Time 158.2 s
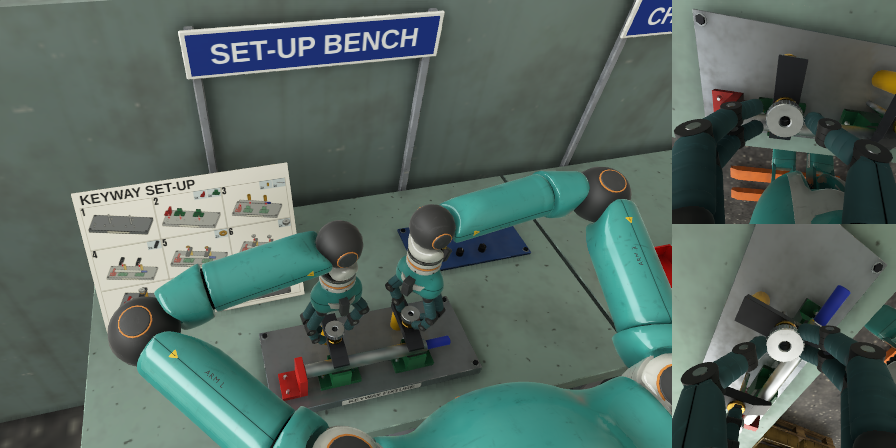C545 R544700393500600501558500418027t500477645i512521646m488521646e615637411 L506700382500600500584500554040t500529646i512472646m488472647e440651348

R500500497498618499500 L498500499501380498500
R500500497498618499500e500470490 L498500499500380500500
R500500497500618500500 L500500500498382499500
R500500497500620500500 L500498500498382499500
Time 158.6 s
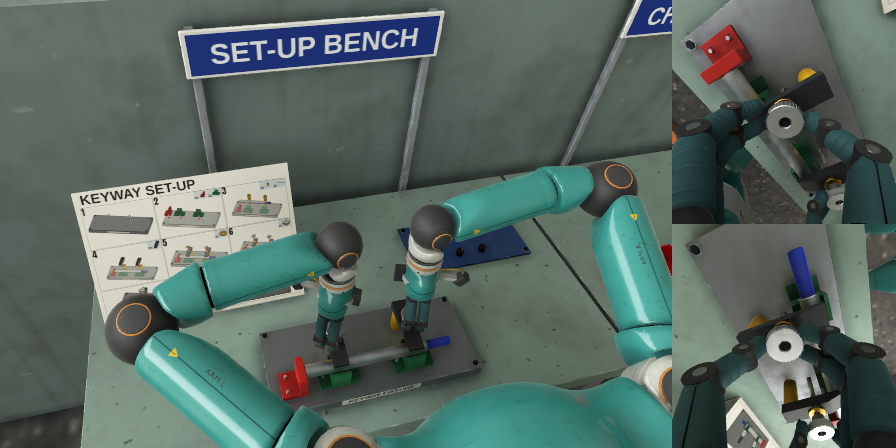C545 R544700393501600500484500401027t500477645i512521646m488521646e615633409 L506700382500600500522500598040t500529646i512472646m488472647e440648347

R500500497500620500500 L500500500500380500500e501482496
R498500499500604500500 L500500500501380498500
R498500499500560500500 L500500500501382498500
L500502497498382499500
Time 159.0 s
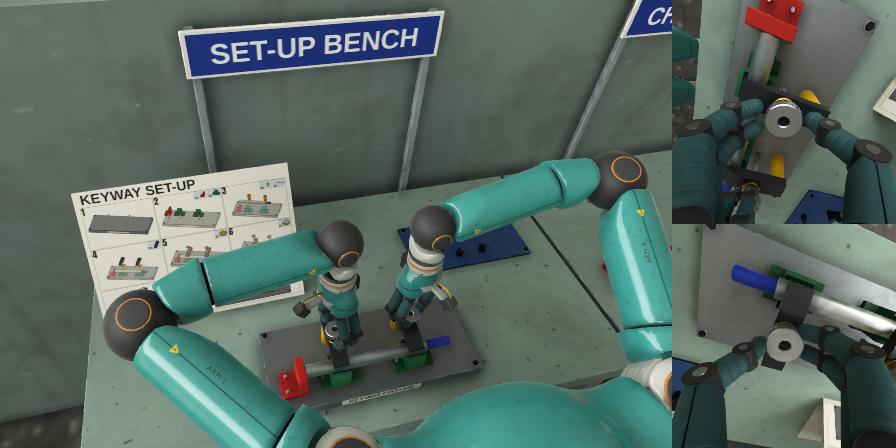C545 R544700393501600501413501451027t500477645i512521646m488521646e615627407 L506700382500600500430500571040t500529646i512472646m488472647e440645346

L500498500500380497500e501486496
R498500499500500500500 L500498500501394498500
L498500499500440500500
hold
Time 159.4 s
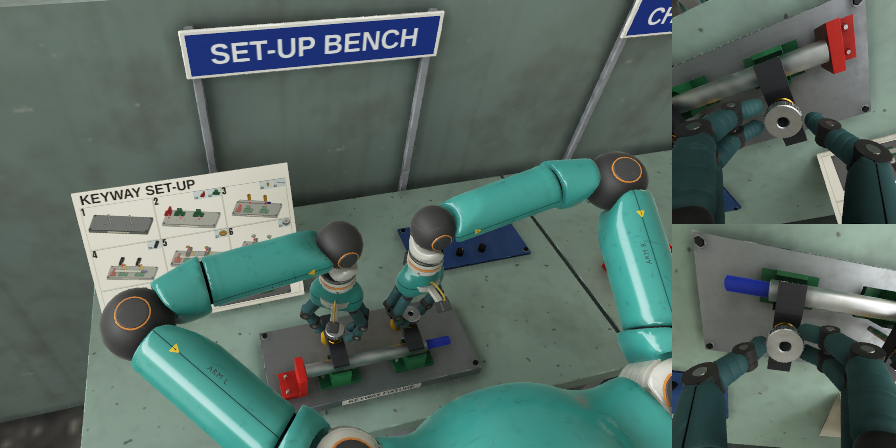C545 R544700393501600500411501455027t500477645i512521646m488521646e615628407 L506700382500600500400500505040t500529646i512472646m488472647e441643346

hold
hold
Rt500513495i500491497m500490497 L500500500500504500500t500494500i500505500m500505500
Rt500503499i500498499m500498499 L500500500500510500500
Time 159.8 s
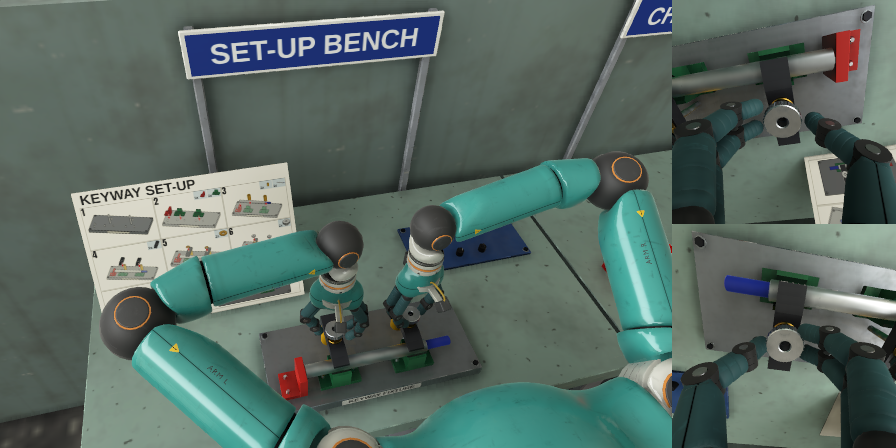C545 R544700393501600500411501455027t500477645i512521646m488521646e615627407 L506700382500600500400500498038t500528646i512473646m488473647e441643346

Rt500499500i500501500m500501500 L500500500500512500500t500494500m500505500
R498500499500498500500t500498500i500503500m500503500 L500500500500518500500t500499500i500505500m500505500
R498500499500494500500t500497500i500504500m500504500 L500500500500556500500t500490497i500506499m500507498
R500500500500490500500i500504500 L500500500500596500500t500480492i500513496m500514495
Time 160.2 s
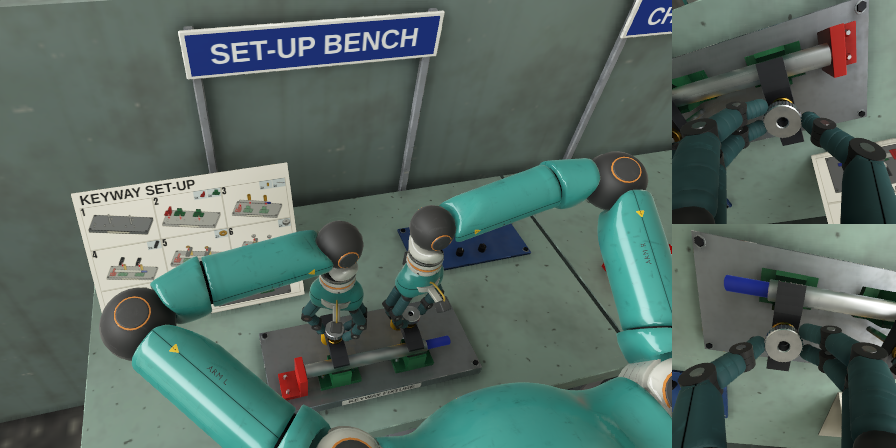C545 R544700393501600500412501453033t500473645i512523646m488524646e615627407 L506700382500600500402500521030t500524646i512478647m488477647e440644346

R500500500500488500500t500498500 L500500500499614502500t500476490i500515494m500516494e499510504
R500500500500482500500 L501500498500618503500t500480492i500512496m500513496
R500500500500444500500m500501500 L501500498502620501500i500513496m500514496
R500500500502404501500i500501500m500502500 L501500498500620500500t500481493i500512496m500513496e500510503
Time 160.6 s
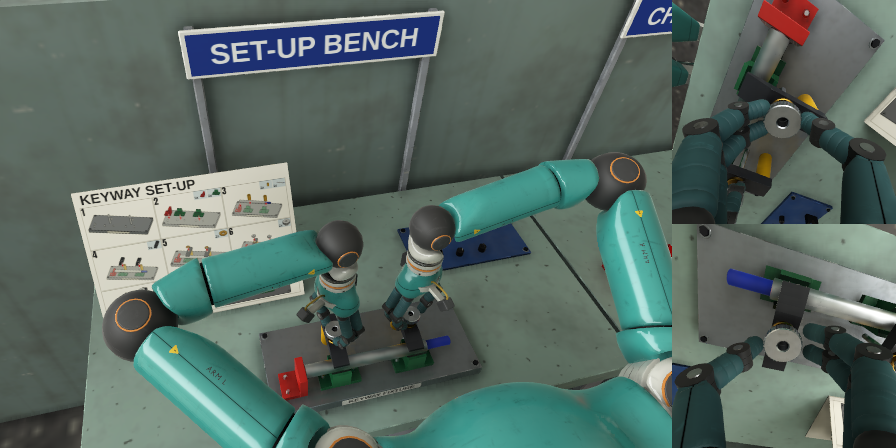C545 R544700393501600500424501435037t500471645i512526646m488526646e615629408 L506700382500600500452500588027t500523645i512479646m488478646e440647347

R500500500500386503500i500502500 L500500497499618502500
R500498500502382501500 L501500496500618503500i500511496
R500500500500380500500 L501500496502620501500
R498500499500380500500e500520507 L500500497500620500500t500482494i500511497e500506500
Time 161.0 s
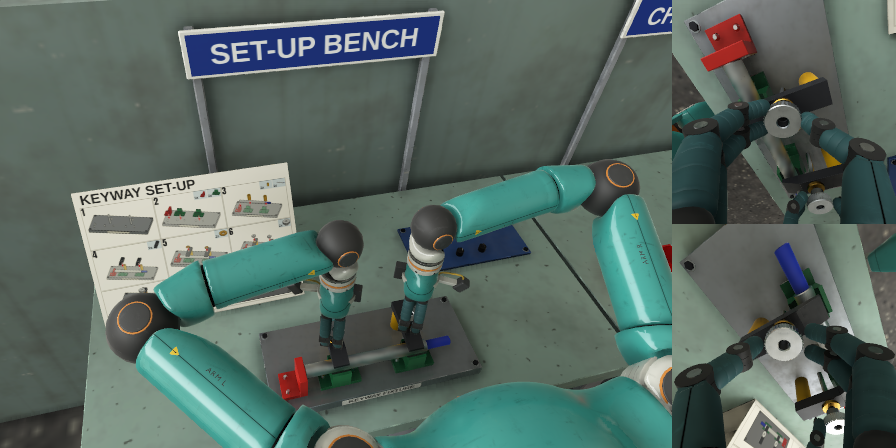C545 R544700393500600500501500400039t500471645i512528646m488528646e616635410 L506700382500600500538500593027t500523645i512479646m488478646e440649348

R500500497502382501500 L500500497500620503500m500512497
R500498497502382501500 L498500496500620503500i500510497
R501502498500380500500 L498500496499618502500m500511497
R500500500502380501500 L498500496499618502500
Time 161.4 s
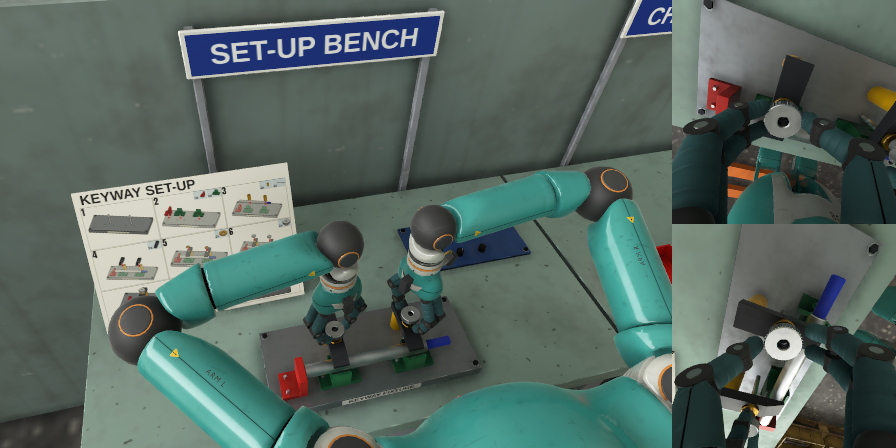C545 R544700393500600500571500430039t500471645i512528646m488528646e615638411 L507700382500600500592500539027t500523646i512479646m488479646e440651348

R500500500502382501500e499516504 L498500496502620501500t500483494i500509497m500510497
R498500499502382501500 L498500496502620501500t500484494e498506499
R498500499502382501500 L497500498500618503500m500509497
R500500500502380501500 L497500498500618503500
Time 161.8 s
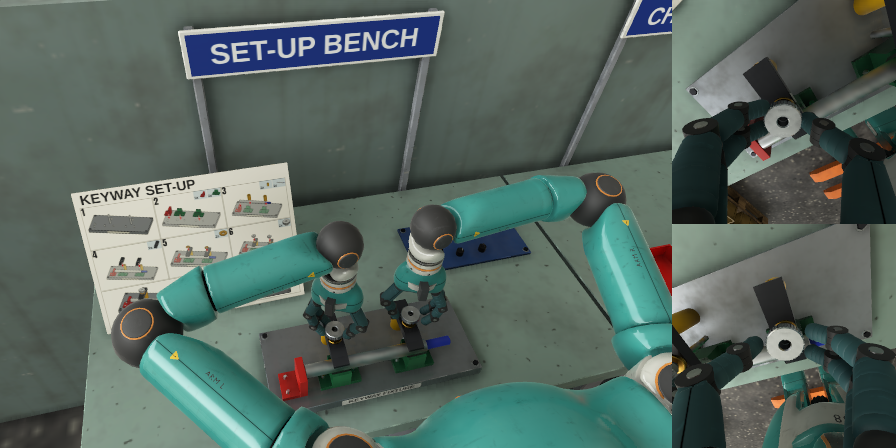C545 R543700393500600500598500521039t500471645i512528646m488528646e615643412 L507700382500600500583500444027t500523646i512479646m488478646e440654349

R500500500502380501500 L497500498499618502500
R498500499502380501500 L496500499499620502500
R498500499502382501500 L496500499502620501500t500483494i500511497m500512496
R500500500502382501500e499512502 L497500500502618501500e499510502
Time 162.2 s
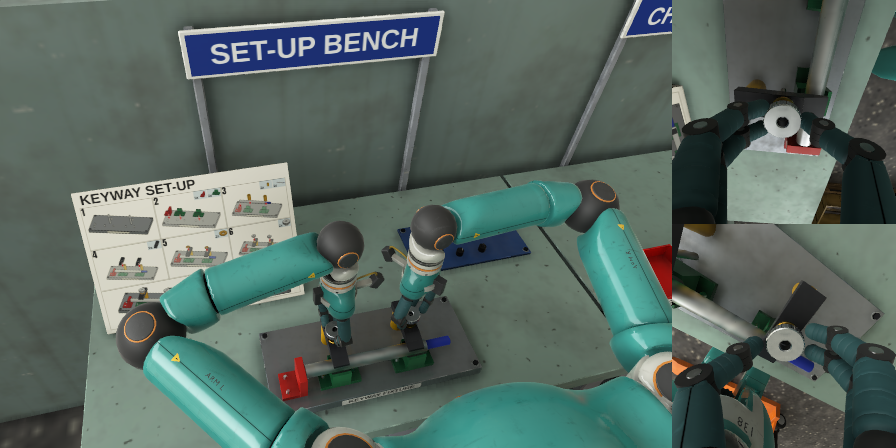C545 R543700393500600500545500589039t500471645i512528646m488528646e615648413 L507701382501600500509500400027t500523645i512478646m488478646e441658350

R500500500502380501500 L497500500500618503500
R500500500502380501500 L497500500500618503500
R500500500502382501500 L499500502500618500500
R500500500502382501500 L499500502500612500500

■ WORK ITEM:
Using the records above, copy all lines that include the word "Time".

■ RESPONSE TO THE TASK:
Time 158.2 s
Time 158.6 s
Time 159.0 s
Time 159.4 s
Time 159.8 s
Time 160.2 s
Time 160.6 s
Time 161.0 s
Time 161.4 s
Time 161.8 s
Time 162.2 s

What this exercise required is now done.